October 2021 Newsletter to Clients
Submitted by Moneywatch Advisors on October 14th, 2021Enjoy this month’s edition that features a description of bond yields and what those can tell us.
Radio and television news routinely announce how the Dow Jones Industrial Average or the S&P 500 performed that day as part of their broadcast. A number that deserves way more attention than it receives, however, is the yield on the 10-Year U.S. Treasury note. It doesn’t get much notice, nor do many people understand its significance, but that yield can tell us a lot about inflation, the direction of the stock market, and the economy in general.

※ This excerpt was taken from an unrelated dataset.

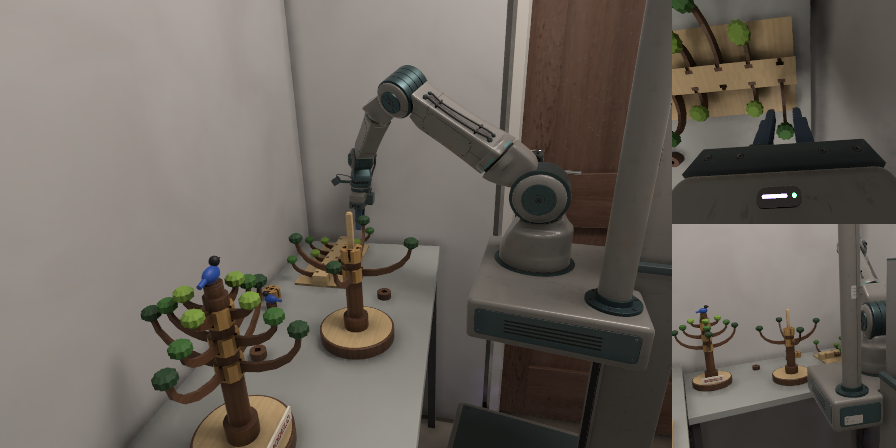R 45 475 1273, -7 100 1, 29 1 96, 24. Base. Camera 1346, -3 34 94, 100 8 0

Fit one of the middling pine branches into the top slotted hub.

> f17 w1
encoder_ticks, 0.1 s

For background, the yield on the 10-Year U.S. Treasury note refers to the income an investor would receive during a year if they bought that note today. So, when one buys this note they purchase a note guaranteed by the full faith and credit of the United States government – often referred to as the risk-free rate because investors believe there is no chance the U.S. will default on their debt obligations. A note would be purchased for $100 and the purchaser would receive a set amount of interest, called the coupon, for the decade the investor owns the note. A note purchased today would pay approximately 1.60% interest per year – that is the note’s yield. At the end of that 10 years, the federal government pays the investor back their original $100.
What can that yield tell us?
- Bond prices: Counter-intuitively, bond prices move in the opposite direction of interest rates. So, when interest rates increase, bond prices decrease. As a result, as the yield on the 10-Year Treasury has increased from about 1.32% to about 1.60% over the past month, bond prices decreased. Here’s why: As interest rates increased to 1.6%, the demand for bonds that pay only 1.32% decrease. With less demand comes lower prices. Those price decreases affect the prices of the mutual funds we hold that invest in bonds, such as Dodge & Cox Income (DODIX) and Lord Abbett Short Duration Bond (LALDX and LLDYX), to name just a couple.
- Inflation: When investors expect inflation in coming years that sentiment is often reflected in the bond market in the form of higher yields. And, of course, lower bond prices. Inflation can erode one’s future purchasing power so investors demand higher yields on their bonds to compensate for this inflation risk.
- Economy: Similarly, bond yields can signal investors’ views on the direction of the economy. When the pandemic hit last year, bond yields plummeted – and bond prices soared. This reflected opinions that the economy would slow down during the necessary shut downs. Now that the economy is picking back up, yields are increasing.
- Stock market: Bond yields can also hint at the general direction of the stock market. Investors regularly compare potential returns of the bond market with potential returns of the stock market. When interest rates, and bond yields, are low, the returns of stocks can look more attractive in comparison. When bond yields rise, investors consider whether the expected returns of a company’s stock will be sufficient to compensate them for owning a riskier asset than a bond.
So, next time you hear or read the day’s markets recap, try and find how the 10-Year U.S. Treasury yield moved that day. It can tell you a lot.
Thank you for your continuing confidence.